За Кристой я отправился часам к семи. Почти стемнело. Возле синагоги был полицейский пост — в ней теперь какой-то склад. Прежде на входных дверях просто висела табличка „Вход воспрещен“…

В баре мы пробыли до одиннадцати. Альберт ушел провожать Марию, а я — с Кристой. Я выпил немножко лишнего и пытался расстегнуть Кристе лифчик. „У тебя слишком свободные руки, — сказала она, — возьми-ка мой зонтик, пожалуйста“. Находчивая моя Криста, ничего не скажешь. Когда уеду, наверное, буду ревновать ее.

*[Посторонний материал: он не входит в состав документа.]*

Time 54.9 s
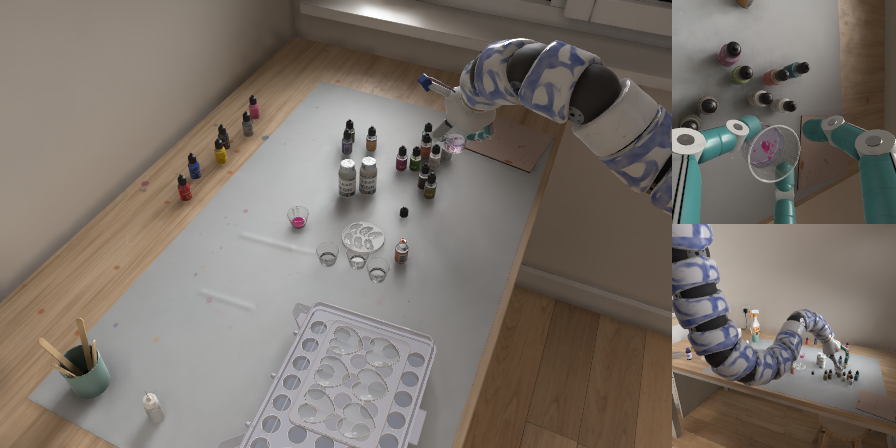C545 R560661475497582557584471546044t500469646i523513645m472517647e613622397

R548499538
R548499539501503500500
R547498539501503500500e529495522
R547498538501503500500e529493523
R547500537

Когда еще я смогу выбраться в такой отпуск?!»

«9 марта.

Итак, завтра — на фронт. Пожитки уложены. День был суматошный. Возле базара встретил Киричева. Крупно поговорили. Смурной. Скулил.

Неприятный осадок от встречи с матерью Лены. В чем я виноват?

Адрес Лены в кармане гимнастерки. Суждено ли нам еще увидеть друг друга?.. Где и когда?.. Или никогда?.. Письма с фронта идут сюда, наверное, по месяцу. Лена будет ходить мимо этого домика, поглядывать на мое окно, но здесь уже поселится кто-то другой…

Прощай, Лена! Прощай, Кара-Курган!..»

На этом кончаются мои относительно подробные записи госпитального и отпускного периодов — пером, нормальными чернилами или хорошо отточенным карандашом, за крепким столом о четырех ножках. А дальше — хуже, такое, что и самому трудно разобрать, — огрызком карандаша, на коленях, при фитиле коптилки, после боя, когда дрожат руки, строчки наползают друг на друга, разве что на переформировках что-то можно было записать подробней.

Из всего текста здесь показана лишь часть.